No convenía ofender a este hermano mayor que adoraba a su hermana pequeña, así que Mo Beihan se apresuró a explicar: —No, no, solo le estaba contando sobre el reciente incidente de la familia Zhang. Le dije que, en el futuro, la familia Zhang ya no será una amenaza. ¡Se puso tan contenta que lloró!
—Quizás ha estado bajo demasiada presión últimamente. Tanto tú como el Tercer Tío perdieron sus trabajos uno tras otro, y yo todavía no regresaba. Luego, la desgracia cayó sobre la familia Ji. Estaba demasiado ansiosa. Ahora que el asunto está resuelto, de repente se ha relajado. Está agotada. Así que, después de llorar un rato, ¡simplemente se quedó dormida!
Gu Jinlin frunció el ceño. —Este incidente no es culpa suya. ¡Esta chica es demasiado madura!
Mo Beihan lo miró de reojo. Tenía que admitir que los hermanos mayores de Yao Yao eran realmente buenos con ella.
—Pero, en última instancia, la situación se originó por ella. Quería ayudar a tu familia y también divertirse en el pueblo. No esperaba encontrarse con un incidente tan desafortunado, que provocó que perdieran sus trabajos.
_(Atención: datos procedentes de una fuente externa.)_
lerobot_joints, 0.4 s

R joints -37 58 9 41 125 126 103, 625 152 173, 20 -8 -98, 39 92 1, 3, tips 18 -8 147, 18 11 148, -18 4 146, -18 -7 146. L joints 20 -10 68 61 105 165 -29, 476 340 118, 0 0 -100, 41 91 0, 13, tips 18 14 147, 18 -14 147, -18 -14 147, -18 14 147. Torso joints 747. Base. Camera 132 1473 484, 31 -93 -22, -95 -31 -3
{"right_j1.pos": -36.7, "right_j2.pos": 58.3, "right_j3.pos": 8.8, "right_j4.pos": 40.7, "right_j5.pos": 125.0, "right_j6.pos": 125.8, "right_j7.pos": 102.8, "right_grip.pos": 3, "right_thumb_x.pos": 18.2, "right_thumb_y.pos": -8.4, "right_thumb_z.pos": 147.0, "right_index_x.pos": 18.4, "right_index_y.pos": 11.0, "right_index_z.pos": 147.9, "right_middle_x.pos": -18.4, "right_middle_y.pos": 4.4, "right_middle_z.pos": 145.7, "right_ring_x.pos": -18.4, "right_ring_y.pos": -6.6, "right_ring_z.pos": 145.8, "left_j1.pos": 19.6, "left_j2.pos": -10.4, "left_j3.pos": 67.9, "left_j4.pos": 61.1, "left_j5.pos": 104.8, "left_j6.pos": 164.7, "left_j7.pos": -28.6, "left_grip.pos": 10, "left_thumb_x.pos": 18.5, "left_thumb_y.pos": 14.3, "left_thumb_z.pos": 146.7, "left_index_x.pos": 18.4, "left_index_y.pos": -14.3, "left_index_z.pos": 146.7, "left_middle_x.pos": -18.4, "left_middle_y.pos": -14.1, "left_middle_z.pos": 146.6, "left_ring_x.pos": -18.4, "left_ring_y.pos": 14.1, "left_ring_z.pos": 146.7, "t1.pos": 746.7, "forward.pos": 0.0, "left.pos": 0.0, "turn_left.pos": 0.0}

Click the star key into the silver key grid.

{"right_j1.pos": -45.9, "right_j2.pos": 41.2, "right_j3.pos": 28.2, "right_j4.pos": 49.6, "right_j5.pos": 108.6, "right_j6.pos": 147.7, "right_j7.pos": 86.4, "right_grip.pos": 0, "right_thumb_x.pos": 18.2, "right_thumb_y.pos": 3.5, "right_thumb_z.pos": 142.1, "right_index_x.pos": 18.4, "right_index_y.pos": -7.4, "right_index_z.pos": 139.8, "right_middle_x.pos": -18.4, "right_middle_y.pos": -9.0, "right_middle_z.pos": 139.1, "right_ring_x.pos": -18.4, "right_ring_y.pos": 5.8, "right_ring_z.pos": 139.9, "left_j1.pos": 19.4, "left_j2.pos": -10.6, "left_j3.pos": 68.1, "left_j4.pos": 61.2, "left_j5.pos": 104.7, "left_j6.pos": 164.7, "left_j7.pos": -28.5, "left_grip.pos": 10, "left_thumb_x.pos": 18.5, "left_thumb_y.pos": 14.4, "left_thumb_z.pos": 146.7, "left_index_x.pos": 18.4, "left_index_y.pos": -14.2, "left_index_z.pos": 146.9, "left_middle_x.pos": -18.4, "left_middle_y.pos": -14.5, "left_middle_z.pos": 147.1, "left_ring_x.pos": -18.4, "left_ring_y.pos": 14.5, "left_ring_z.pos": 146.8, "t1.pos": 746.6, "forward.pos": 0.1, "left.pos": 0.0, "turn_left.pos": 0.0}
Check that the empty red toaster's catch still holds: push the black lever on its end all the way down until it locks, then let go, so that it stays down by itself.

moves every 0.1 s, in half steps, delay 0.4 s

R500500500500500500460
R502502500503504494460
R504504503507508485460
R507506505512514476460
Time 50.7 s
No es de extrañar que se sintiera culpable.
Gu Jinlin se reclinó en el sofá. —Prefiero volver a casa a trabajar en el campo que permitir que esa escoria acose a mi hermana pequeña.
Mo Beihan sonrió. —No te preocupes. Mientras yo esté aquí, no permitiré que le pase nada.
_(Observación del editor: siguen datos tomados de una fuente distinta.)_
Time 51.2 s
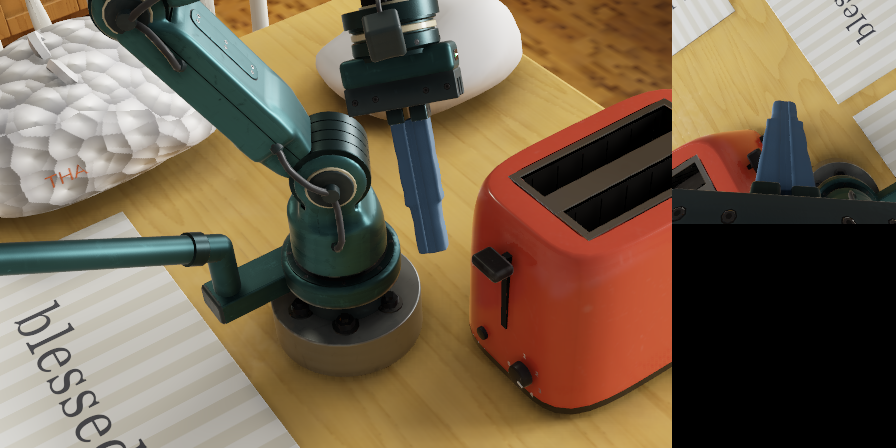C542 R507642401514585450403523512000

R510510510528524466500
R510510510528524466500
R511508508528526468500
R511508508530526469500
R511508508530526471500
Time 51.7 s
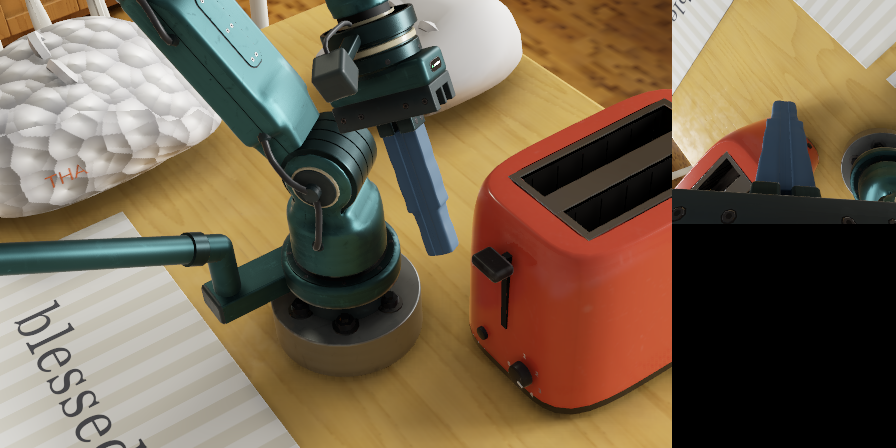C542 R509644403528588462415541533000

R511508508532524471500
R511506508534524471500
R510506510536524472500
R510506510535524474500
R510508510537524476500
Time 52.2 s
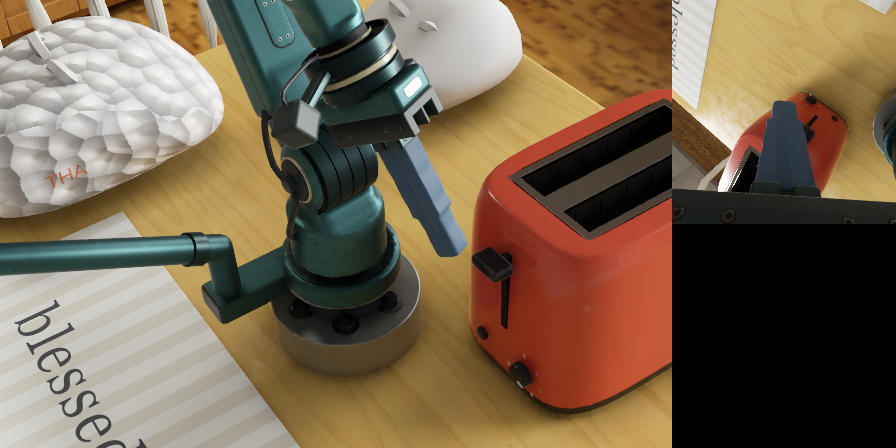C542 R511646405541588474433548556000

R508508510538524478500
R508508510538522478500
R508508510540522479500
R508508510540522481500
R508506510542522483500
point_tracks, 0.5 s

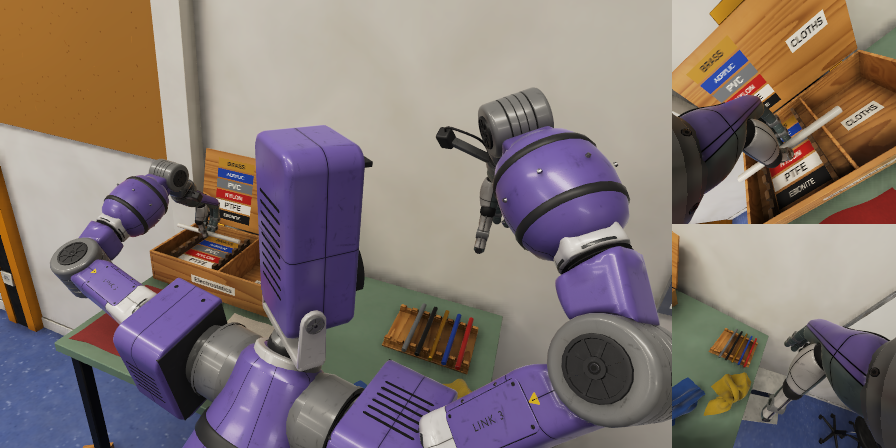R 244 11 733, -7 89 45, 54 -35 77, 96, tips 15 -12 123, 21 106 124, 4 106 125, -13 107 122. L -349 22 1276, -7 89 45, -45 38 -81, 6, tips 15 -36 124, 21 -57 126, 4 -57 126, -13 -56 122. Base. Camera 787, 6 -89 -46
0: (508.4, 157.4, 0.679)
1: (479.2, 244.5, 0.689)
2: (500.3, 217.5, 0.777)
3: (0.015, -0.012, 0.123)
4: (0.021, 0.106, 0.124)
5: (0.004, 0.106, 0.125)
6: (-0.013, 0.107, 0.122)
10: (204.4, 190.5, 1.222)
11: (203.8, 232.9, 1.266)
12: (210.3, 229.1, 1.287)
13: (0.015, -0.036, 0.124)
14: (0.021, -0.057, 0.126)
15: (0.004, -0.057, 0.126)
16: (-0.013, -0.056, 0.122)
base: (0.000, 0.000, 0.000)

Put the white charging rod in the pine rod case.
Gu Jinlin frunció el ceño. Lo que decía era cierto.
Pero ¿por qué sentía ganas de darle un puñetazo a Mo Beihan?
Gu Jinlin guardó silencio.
Mo Beihan lo miró de reojo. —¿Tú… no te vas a casa a dormir?
El rostro de Gu Jinlin se ensombreció. —Yao Yao todavía está aquí. No sería apropiado que me fuera a casa.
Mo Beihan frunció el ceño. —¿Quieres quedarte aquí?
Gu Jinlin levantó la barbilla y dijo con cierto orgullo: —¿Qué pasa? ¿No puedo quedarme?
Mo Beihan: —…
Estaba tan orgulloso de hacer de carabina que era incapaz de pillar una indirecta.
—¡Por supuesto que puedes! ¿Por qué no? Hay una cama en el estudio y el baño está por allí. ¡Ve a asearte antes de acostarte!
A Mo Beihan no le quedó más remedio que aceptar.
Se levantó y se dirigió al dormitorio.
Gu Jinlin lo agarró. —¿Adónde vas?
Mo Beihan quiso poner los ojos en blanco. —Al dormitorio a por una manta para poder dormir en el salón.
Gu Jinlin dijo de inmediato: —¿Qué salón? ¿No hay una cama en el estudio? Podemos dormir apretados ahí. Voy a asearme.
«Qué chiste. ¿Dejar que duermas en el salón? ¿Y si te cuelas en la habitación de Yao Yao mientras duermo en mitad de la noche? ¿Entonces qué?».
Mo Beihan: —…
¡Vaya!
Su mujer estaba justo ahí, pero no podía abrazarla. En su lugar, ¿tenía que compartir una cama pequeña con un hombre maloliente?
Pero como Gu Jinlin insistía en vigilarlo, a Mo Beihan no le quedó más remedio que compartir la cama con Gu Jinlin.
La cama del estudio era bastante pequeña. Solo medía 1,2 metros de ancho y quedaba bastante justa para dos hombres corpulentos.
Mientras tanto, Gu Qingyao dormía profundamente y no se despertó hasta las 3 de la madrugada.
Se había quedado dormida sobre las 6 de la tarde del día anterior, así que para cuando se despertó a las 3 de la madrugada, ya había dormido lo suficiente.
Cuando abrió los ojos, todo estaba completamente a oscuras. Encendió la lámpara de la mesilla de noche y se dio cuenta de que dormía en casa de Mo Beihan. Miró su reloj y vio que eran las 3 de la madrugada.
Pero no había ni rastro de Mo Beihan en la habitación.